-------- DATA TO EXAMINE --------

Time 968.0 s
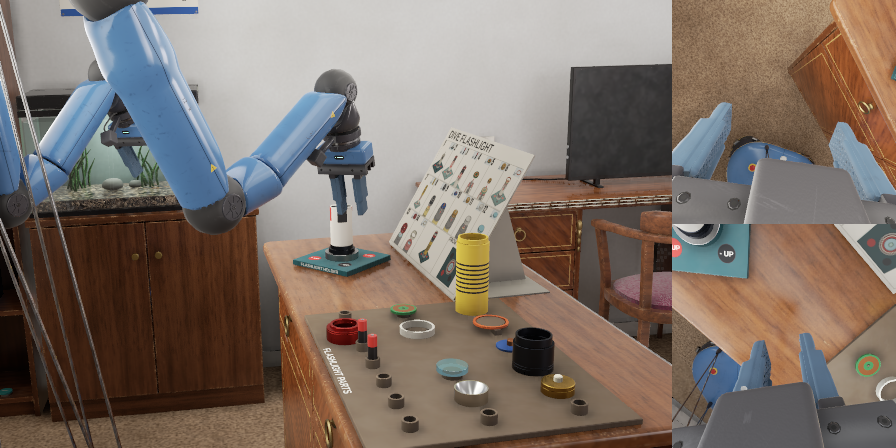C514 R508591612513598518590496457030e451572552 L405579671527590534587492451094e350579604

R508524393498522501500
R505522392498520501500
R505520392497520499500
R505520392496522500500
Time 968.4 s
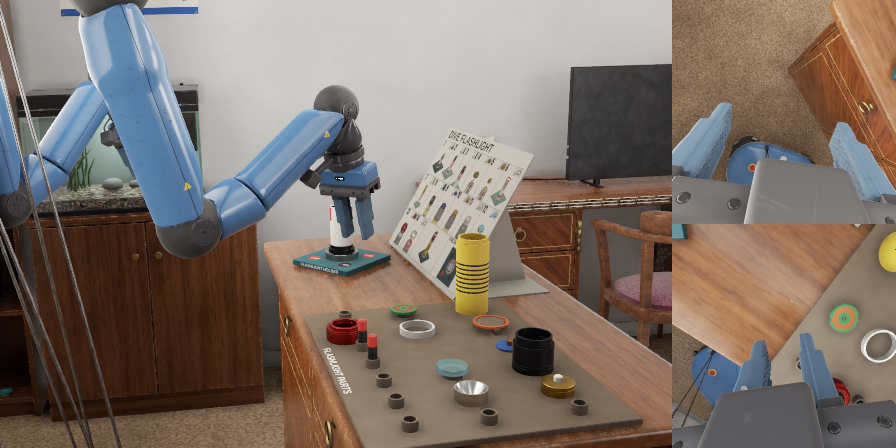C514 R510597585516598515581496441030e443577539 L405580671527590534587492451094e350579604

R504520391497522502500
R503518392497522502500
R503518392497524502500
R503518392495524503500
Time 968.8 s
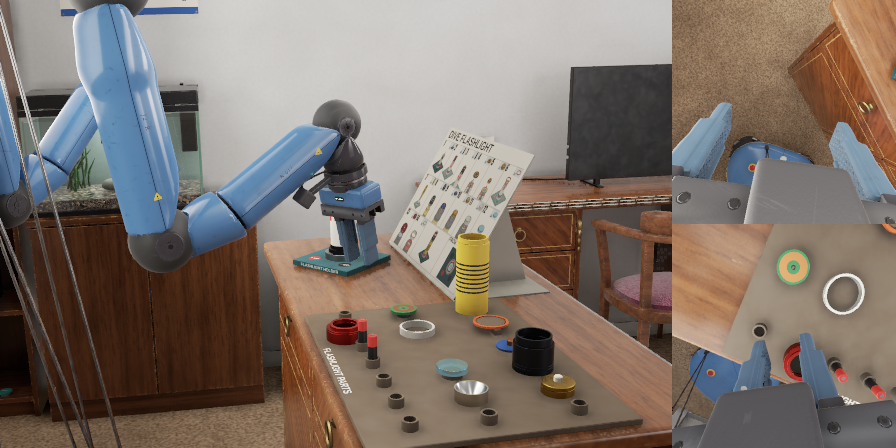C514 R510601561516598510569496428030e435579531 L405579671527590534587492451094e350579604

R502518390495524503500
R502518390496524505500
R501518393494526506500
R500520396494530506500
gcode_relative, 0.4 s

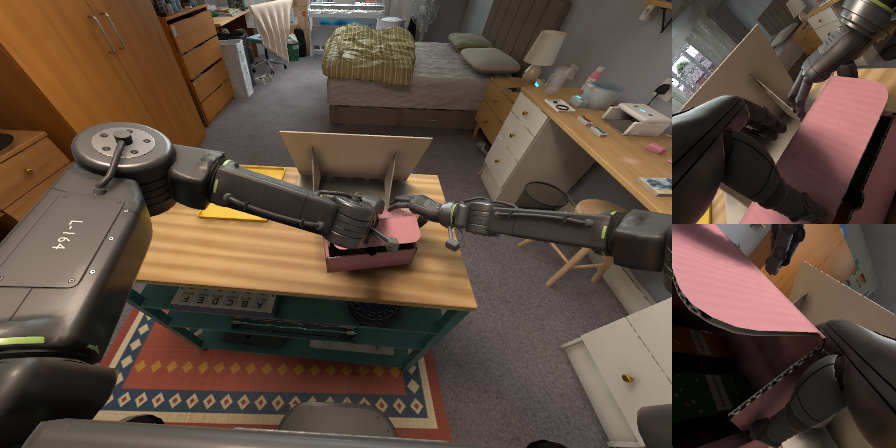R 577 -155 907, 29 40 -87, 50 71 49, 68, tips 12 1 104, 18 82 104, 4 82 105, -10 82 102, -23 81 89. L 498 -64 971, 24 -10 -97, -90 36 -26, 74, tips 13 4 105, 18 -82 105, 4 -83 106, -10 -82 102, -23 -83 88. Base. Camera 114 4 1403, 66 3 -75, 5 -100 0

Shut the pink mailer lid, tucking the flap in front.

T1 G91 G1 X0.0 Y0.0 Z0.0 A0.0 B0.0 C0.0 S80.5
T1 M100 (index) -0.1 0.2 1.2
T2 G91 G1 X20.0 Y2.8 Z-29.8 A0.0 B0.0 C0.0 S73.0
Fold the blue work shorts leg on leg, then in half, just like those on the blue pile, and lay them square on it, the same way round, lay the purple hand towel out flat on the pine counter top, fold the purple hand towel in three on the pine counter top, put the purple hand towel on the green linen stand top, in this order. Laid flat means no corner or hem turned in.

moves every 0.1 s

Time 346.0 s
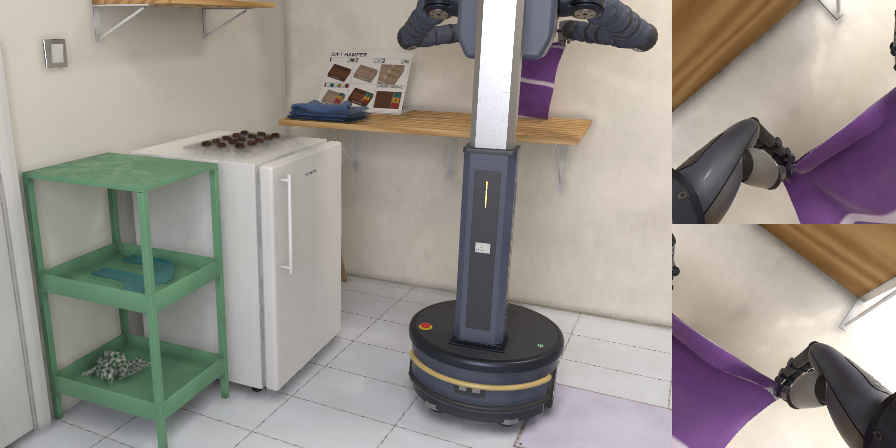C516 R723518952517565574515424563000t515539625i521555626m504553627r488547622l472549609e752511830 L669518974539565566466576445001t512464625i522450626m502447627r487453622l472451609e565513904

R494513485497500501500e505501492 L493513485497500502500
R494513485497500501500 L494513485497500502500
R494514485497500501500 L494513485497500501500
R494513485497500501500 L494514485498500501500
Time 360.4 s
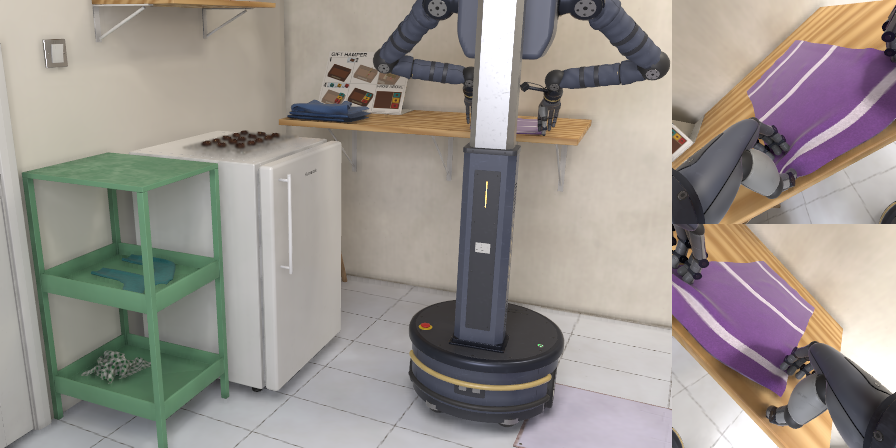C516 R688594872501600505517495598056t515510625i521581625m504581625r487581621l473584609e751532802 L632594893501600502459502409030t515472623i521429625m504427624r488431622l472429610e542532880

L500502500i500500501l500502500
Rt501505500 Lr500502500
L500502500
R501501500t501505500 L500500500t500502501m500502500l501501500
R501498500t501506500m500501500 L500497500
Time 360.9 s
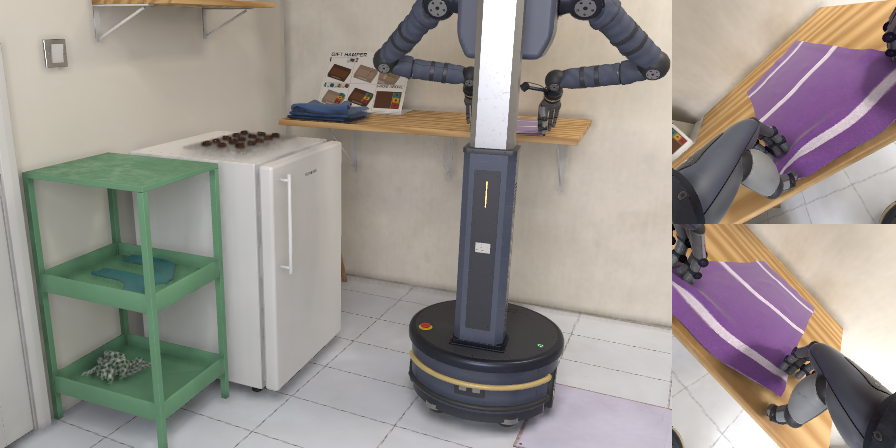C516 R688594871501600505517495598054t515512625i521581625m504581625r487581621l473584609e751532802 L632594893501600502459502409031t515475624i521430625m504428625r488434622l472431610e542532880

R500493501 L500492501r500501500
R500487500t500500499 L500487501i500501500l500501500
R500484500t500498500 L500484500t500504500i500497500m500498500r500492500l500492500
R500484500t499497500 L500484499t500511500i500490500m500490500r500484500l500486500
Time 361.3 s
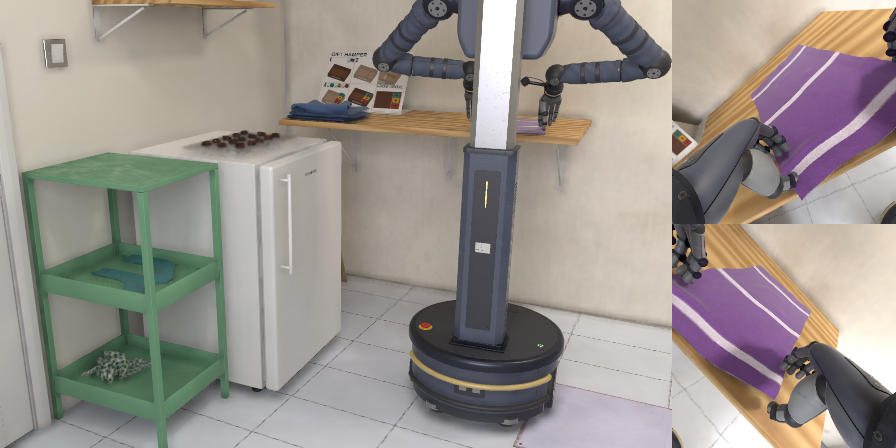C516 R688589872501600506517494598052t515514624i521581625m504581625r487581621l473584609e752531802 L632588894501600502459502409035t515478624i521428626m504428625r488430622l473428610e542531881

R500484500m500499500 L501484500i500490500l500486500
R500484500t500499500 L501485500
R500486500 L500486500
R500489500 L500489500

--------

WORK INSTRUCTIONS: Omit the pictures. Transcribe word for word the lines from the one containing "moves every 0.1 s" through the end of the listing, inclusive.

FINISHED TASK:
moves every 0.1 s

Time 346.0 s
C516 R723518952517565574515424563000t515539625i521555626m504553627r488547622l472549609e752511830 L669518974539565566466576445001t512464625i522450626m502447627r487453622l472451609e565513904

R494513485497500501500e505501492 L493513485497500502500
R494513485497500501500 L494513485497500502500
R494514485497500501500 L494513485497500501500
R494513485497500501500 L494514485498500501500
Time 360.4 s
C516 R688594872501600505517495598056t515510625i521581625m504581625r487581621l473584609e751532802 L632594893501600502459502409030t515472623i521429625m504427624r488431622l472429610e542532880

L500502500i500500501l500502500
Rt501505500 Lr500502500
L500502500
R501501500t501505500 L500500500t500502501m500502500l501501500
R501498500t501506500m500501500 L500497500
Time 360.9 s
C516 R688594871501600505517495598054t515512625i521581625m504581625r487581621l473584609e751532802 L632594893501600502459502409031t515475624i521430625m504428625r488434622l472431610e542532880

R500493501 L500492501r500501500
R500487500t500500499 L500487501i500501500l500501500
R500484500t500498500 L500484500t500504500i500497500m500498500r500492500l500492500
R500484500t499497500 L500484499t500511500i500490500m500490500r500484500l500486500
Time 361.3 s
C516 R688589872501600506517494598052t515514624i521581625m504581625r487581621l473584609e752531802 L632588894501600502459502409035t515478624i521428626m504428625r488430622l473428610e542531881

R500484500m500499500 L501484500i500490500l500486500
R500484500t500499500 L501485500
R500486500 L500486500
R500489500 L500489500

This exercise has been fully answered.